Lvmh Moet Hennessy Louis Vuitton Company Essay
The LVMH Moet Hennessy-Louis Vuitton group was founded in 1987 due to the merge between Moet Hennessy and Louis Vuitton. This merge made the company the largest marketer of luxury products and brands globally consisting of more than 60 brands and sales totaling $28 billion (€20.3 billion). The company owns many stable brands across a wide variety of categories that ensures their strong position in luxury goods. Proof of their success is presented through their sales and financial breakdown, analysis of the product portfolio, and a geographical outline of their global position.
Sales and Financial Data:
LVMH recorded revenue of 29.1 million euro in 2013, which is a 4% increase from 2012. LVMH maintained their sales in the US and Asia, all while continuing to grow in Europe.
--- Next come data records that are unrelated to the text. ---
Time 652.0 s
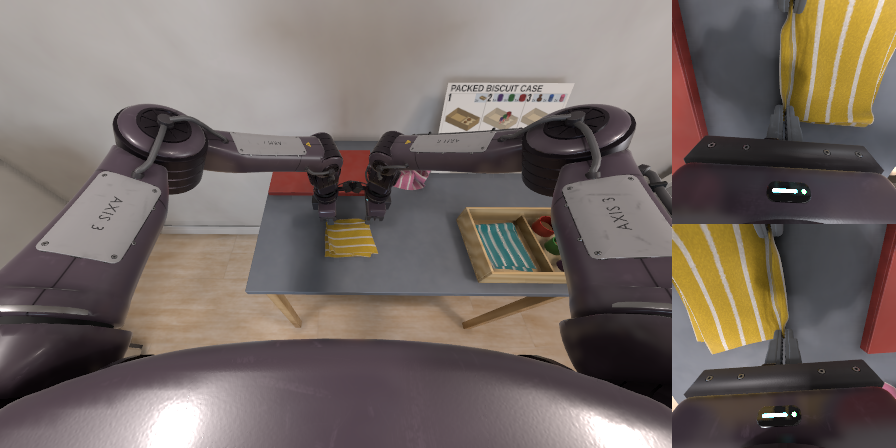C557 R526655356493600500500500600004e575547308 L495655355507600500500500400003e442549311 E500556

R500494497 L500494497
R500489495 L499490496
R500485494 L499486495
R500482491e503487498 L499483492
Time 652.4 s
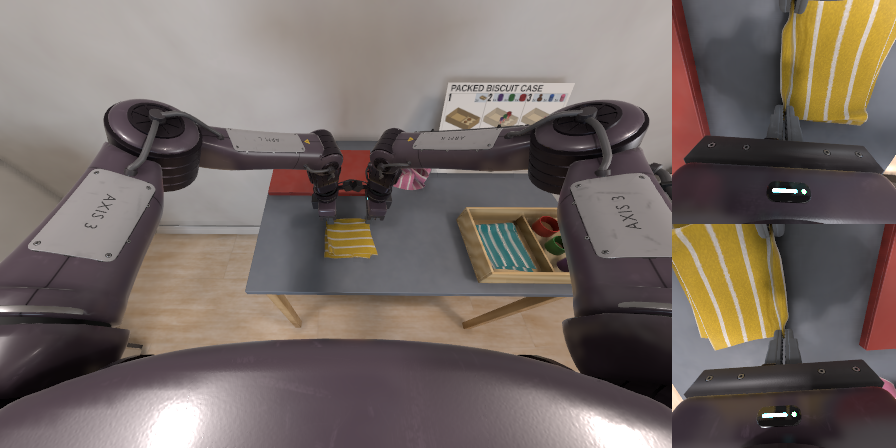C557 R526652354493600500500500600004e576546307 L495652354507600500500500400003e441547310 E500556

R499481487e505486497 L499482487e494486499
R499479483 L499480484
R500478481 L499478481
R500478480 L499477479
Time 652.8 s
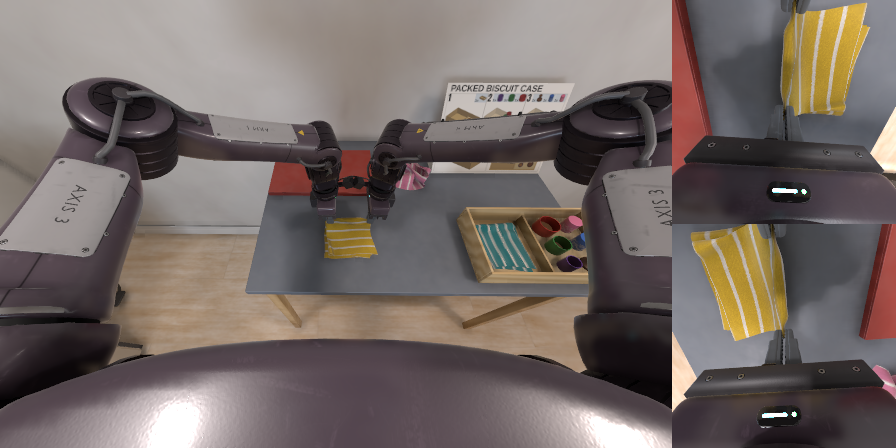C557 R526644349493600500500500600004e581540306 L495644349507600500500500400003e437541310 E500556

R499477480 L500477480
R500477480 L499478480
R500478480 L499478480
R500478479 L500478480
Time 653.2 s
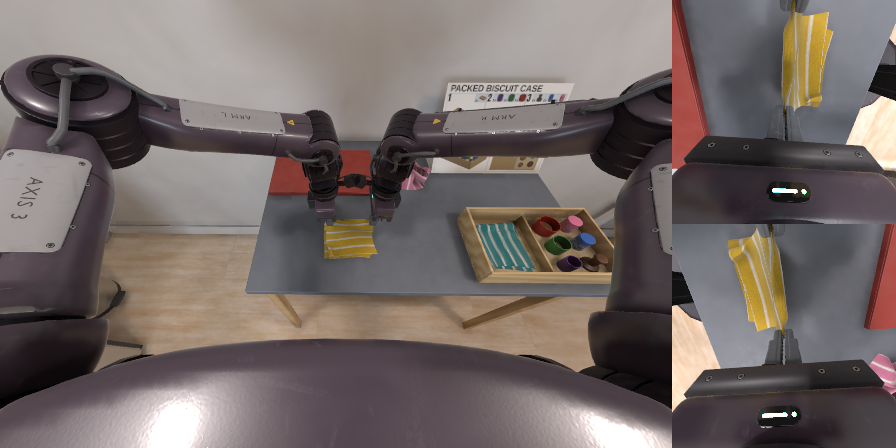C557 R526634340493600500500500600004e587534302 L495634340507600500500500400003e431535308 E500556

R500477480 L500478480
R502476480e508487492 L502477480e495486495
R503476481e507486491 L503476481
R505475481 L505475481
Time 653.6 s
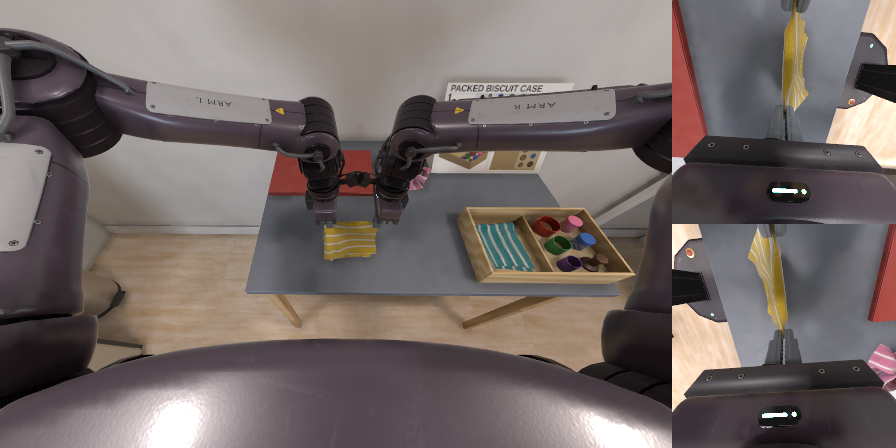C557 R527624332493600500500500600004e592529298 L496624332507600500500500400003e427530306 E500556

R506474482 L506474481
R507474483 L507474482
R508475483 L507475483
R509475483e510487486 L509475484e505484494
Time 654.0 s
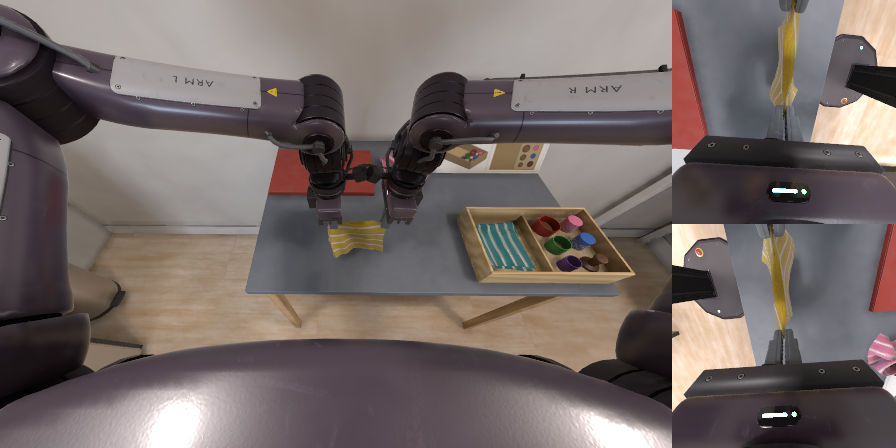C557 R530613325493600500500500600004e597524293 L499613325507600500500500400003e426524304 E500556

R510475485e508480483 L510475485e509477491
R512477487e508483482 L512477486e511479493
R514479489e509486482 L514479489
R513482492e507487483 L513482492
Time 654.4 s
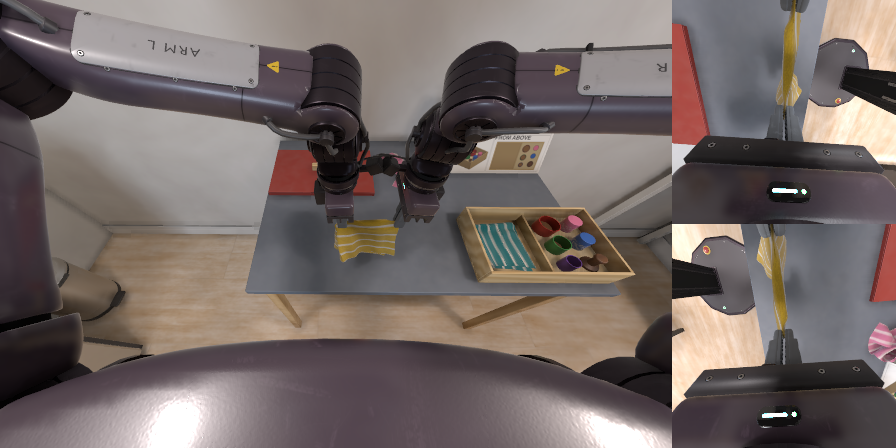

Profits from LVMH’s reoccurring operations rose to 6.021 million euro, which was an increase of 2% over 2012. The net profit for 2013 was 3.9 million euro, keeping it in line with 2012. The revenue from the 2013 fiscal year was from many different geographical markets including: France, Europe (excluding France), United States, Japan, Asia (excluding Japan) and other markets (see Appendix 1.2).
“However, sales in the leather and fashion goods division fell despite 59 new stores opening in 2013” (Passport). The recorded revenue for the fashion and leather goods category in 2013 was 9.88 million…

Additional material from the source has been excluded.